Fred Payne Posted July 15, 2003 Posted July 15, 2003 In reviewing assets of new client of ours, forms 5500 for years 1999 through 2001 did not include some assets that had been held by a second custodian. (Client apparently thought the asset statements they received from this second custodian were for a 403(b) plan that had been frozen when they started up a 401(k).) Do we just file amended 5500's for all these years, or is there a voluntary correction program we need to pursue? Thanks.
WDIK Posted July 15, 2003 Posted July 15, 2003 Are there any other issues tied in with this oversight? 1) Erroneous disclosure to participants. (Other than the SAR which is obviously incorrect because it is based on the 5500.) 2) Improper or incorrect allocations of contributions or earnings because of the second account being excluded. 3) Incorrect distributions amounts. etc. ...but then again, What Do I Know?

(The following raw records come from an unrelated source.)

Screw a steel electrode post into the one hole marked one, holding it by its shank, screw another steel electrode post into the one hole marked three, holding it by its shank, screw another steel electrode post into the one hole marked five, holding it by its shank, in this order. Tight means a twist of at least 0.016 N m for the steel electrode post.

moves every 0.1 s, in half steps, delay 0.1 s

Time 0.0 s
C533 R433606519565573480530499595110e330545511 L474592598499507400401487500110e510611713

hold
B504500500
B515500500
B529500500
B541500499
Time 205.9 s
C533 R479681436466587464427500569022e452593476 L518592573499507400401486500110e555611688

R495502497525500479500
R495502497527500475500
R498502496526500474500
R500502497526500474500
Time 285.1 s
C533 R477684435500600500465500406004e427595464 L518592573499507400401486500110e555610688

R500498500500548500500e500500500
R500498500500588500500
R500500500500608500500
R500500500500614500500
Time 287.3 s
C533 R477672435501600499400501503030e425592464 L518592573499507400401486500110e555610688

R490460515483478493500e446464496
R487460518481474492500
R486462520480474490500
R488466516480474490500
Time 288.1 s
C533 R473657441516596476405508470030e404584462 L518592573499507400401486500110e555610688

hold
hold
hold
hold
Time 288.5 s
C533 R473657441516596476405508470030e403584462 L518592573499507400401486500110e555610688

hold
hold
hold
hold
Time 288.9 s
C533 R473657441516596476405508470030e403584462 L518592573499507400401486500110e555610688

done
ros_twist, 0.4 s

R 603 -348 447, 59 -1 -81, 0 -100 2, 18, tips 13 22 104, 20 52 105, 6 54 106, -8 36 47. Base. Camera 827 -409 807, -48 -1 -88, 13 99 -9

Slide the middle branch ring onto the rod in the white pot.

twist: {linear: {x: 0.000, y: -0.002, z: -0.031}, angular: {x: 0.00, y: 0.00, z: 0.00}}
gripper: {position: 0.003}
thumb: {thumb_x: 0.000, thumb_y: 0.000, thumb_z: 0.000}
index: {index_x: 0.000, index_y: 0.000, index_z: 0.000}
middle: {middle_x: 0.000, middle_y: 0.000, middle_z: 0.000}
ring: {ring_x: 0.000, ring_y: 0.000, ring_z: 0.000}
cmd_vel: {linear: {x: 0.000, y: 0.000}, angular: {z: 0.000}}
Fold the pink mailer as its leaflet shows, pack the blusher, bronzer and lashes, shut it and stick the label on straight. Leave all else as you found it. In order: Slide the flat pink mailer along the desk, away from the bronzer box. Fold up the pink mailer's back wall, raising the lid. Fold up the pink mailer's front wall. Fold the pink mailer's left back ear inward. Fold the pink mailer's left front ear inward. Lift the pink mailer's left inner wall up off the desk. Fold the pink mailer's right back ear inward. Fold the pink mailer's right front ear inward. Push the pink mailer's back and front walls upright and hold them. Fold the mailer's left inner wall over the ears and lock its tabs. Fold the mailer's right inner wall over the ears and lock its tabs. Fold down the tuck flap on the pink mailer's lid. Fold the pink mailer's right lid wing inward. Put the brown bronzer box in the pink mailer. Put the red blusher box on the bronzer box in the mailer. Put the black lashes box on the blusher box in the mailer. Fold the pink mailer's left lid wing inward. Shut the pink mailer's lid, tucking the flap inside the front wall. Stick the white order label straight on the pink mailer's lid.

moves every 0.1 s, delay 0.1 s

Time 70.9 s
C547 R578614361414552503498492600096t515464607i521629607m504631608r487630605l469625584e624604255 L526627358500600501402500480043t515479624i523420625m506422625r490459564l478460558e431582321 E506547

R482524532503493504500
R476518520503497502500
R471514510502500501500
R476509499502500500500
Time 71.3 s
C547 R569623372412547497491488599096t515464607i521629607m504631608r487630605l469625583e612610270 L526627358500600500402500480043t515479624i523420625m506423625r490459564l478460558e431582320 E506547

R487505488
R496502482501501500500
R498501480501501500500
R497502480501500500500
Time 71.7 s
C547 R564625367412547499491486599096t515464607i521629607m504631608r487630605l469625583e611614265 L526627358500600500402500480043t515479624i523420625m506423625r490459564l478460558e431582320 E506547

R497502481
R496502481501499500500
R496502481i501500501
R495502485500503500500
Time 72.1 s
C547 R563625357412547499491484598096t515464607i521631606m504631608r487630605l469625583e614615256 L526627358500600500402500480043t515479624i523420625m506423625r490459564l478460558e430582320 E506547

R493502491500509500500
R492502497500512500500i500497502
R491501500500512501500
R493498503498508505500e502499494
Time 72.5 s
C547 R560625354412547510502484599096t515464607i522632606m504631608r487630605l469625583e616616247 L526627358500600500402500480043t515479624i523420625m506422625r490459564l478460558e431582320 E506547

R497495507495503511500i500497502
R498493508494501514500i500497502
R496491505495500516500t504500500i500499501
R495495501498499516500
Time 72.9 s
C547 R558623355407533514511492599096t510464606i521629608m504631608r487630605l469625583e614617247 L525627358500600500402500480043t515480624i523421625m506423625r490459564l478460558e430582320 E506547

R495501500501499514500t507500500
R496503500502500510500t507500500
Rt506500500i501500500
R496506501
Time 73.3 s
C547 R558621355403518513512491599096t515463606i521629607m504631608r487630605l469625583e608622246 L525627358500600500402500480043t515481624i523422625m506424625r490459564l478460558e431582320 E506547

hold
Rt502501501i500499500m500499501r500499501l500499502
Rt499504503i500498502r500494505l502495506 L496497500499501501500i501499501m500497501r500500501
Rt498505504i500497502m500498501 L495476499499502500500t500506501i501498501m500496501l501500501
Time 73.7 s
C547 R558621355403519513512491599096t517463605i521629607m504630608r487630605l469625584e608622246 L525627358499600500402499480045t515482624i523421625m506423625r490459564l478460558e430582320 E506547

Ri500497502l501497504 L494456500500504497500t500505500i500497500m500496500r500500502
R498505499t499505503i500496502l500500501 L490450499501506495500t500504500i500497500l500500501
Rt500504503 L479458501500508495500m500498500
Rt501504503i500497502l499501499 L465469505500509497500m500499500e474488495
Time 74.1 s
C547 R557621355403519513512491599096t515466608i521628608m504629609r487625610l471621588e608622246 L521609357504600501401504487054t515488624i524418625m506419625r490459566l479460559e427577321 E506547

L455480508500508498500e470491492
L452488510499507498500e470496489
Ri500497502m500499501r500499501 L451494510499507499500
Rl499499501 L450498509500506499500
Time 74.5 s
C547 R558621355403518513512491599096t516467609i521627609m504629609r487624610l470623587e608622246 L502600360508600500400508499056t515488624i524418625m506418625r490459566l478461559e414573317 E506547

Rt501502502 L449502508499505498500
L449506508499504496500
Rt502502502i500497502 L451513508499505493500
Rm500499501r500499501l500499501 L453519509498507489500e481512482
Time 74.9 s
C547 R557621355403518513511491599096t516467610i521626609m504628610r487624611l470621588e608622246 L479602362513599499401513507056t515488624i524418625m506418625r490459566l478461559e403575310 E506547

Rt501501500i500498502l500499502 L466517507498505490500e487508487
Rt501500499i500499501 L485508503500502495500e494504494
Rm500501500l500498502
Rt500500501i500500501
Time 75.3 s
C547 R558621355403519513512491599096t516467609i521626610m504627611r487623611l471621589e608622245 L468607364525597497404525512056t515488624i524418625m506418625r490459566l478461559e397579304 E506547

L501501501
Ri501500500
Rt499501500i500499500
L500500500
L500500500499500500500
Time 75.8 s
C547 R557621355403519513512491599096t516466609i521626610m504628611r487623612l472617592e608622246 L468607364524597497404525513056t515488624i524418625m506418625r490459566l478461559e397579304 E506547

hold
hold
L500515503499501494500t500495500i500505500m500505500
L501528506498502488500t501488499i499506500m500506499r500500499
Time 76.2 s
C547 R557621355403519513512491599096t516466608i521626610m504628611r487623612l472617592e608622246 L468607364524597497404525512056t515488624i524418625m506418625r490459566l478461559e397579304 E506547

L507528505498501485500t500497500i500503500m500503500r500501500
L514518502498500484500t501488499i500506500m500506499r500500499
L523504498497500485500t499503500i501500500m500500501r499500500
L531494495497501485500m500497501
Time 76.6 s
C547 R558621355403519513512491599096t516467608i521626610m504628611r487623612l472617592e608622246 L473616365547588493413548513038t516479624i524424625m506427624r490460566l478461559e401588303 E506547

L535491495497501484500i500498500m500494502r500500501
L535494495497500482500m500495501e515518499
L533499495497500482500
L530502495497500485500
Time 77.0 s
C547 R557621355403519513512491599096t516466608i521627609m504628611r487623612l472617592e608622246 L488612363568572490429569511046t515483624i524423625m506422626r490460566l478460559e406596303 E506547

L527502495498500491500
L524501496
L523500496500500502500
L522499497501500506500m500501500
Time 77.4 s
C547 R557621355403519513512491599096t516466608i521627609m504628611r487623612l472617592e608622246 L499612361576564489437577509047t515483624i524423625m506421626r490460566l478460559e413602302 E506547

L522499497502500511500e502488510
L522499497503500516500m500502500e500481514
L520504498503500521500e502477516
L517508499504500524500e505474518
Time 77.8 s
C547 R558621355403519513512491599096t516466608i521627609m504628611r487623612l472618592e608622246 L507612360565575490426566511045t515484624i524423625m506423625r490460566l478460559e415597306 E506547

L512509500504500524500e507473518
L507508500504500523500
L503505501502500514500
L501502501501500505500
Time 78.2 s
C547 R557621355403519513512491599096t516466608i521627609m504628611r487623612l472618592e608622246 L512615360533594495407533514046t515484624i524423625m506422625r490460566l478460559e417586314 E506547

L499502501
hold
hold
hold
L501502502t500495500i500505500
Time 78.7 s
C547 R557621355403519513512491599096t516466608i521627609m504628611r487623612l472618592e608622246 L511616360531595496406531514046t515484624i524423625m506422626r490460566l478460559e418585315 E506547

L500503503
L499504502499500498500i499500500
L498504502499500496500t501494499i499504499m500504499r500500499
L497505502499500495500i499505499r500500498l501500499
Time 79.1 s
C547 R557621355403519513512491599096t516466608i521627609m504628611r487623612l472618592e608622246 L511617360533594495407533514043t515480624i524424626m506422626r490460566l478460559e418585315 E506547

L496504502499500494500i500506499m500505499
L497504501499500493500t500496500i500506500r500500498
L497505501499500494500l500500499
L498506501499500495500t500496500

Blinky the 3-eyed Fish Posted July 15, 2003 Posted July 15, 2003 Were any participants affected? It would have had to been pooled accounts (i.e. non-directed) with a participant receiving a distribution. "What's in the big salad?" "Big lettuce, big carrots, tomatoes like volleyballs."
Fred Payne Posted July 15, 2003 Author Posted July 15, 2003 The first custodian's account--the one for which assets have been reported--is a co-mingled pool and all gains and losses have been properly allocated. The second custodian's account--the one for which assets have NOT been reported on--are participant-directed accounts. What other issues might exist? #1. No known erroneous disclosures other than the SAR. I do need to determine if participants who had received a distribution from the second custodian were not provided with the proper tax notices. #2. Concerning the assets not reported on the 5500, each particpant had participant-directed account and received statements for it. Thus, no problems with allocation of gains or losses. #3. No incorrect distributions amounts per se. Some who requested distributions mibght not necessarily have received all of their account balance if they didn't receive a distribution from the second custodian. (I still have to sleuth this out.) They would, however, still continue to get statements on their individual accounts from the second custodians and presumably would know they still have assets there. I did see where at least two people who received distributions from the second custodians have not received distributions from the co-mingled account (and here again, they continue to receive statements to that affect.)
WDIK Posted July 16, 2003 Posted July 16, 2003 Given the facts that - a) this is a new client of yours; b) your client was confused about the second account; and c) whoever prepared the previous reports was either given bad information by the client or made an egregious oversight - I would suspect that there is a high probability that other issues exist beyond the Form 5500 error that you still have not discovered yet. I would proceed with caution. ...but then again, What Do I Know?